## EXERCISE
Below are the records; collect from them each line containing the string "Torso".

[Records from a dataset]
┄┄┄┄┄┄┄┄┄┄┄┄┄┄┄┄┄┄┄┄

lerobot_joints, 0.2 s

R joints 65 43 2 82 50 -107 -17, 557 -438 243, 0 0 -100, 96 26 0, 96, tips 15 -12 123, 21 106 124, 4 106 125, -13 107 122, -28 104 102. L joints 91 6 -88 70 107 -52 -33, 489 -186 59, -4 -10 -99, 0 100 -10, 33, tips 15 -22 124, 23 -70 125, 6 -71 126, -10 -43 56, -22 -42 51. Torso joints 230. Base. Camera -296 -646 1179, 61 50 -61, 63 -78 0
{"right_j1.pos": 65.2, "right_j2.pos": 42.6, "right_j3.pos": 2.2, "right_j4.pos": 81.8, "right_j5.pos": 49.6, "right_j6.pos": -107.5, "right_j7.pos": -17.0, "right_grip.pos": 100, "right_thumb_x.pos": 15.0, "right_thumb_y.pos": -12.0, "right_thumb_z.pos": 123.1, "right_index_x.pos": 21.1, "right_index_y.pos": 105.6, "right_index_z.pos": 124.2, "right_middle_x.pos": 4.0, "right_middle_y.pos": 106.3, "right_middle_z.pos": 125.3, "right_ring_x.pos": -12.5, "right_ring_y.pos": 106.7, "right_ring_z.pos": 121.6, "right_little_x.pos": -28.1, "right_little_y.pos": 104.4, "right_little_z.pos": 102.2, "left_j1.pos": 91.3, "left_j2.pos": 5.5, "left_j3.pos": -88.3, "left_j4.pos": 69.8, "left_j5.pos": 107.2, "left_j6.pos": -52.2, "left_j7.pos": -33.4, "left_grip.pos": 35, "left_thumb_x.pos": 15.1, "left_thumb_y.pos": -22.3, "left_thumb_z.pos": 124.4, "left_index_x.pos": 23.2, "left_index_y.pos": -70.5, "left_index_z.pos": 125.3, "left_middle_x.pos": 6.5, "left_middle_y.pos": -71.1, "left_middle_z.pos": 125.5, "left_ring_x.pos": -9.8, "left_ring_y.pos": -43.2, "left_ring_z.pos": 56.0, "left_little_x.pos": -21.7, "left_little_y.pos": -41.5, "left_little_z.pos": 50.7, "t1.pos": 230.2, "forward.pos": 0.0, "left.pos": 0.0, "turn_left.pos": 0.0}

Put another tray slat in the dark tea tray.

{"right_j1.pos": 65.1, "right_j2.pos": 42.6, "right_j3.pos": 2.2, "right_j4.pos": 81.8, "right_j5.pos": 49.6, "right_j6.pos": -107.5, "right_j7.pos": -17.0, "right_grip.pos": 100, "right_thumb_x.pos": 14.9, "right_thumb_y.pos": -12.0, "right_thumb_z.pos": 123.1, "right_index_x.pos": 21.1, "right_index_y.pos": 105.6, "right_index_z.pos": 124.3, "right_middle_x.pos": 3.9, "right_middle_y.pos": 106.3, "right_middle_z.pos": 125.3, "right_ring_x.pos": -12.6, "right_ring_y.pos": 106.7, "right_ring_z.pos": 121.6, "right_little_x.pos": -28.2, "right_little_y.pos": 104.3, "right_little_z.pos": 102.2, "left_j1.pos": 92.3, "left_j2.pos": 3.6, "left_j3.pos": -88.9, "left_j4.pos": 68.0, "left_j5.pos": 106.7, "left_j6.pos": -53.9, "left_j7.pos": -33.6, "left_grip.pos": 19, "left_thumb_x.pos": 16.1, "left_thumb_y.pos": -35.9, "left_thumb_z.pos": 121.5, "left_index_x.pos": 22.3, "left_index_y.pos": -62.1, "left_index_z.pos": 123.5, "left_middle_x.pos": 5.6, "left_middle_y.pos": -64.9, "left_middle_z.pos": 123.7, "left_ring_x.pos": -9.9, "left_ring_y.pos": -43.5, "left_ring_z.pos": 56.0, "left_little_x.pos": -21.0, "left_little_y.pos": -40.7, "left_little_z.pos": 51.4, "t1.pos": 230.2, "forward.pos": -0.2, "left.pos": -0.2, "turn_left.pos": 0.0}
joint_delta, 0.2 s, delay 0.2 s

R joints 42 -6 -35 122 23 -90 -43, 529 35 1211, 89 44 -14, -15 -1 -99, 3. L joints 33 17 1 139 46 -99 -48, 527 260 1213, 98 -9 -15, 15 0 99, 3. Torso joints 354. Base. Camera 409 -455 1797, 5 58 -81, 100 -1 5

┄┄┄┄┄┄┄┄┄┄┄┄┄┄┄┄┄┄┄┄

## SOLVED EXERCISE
R joints 65 43 2 82 50 -107 -17, 557 -438 243, 0 0 -100, 96 26 0, 96, tips 15 -12 123, 21 106 124, 4 106 125, -13 107 122, -28 104 102. L joints 91 6 -88 70 107 -52 -33, 489 -186 59, -4 -10 -99, 0 100 -10, 33, tips 15 -22 124, 23 -70 125, 6 -71 126, -10 -43 56, -22 -42 51. Torso joints 230. Base. Camera -296 -646 1179, 61 50 -61, 63 -78 0
R joints 42 -6 -35 122 23 -90 -43, 529 35 1211, 89 44 -14, -15 -1 -99, 3. L joints 33 17 1 139 46 -99 -48, 527 260 1213, 98 -9 -15, 15 0 99, 3. Torso joints 354. Base. Camera 409 -455 1797, 5 58 -81, 100 -1 5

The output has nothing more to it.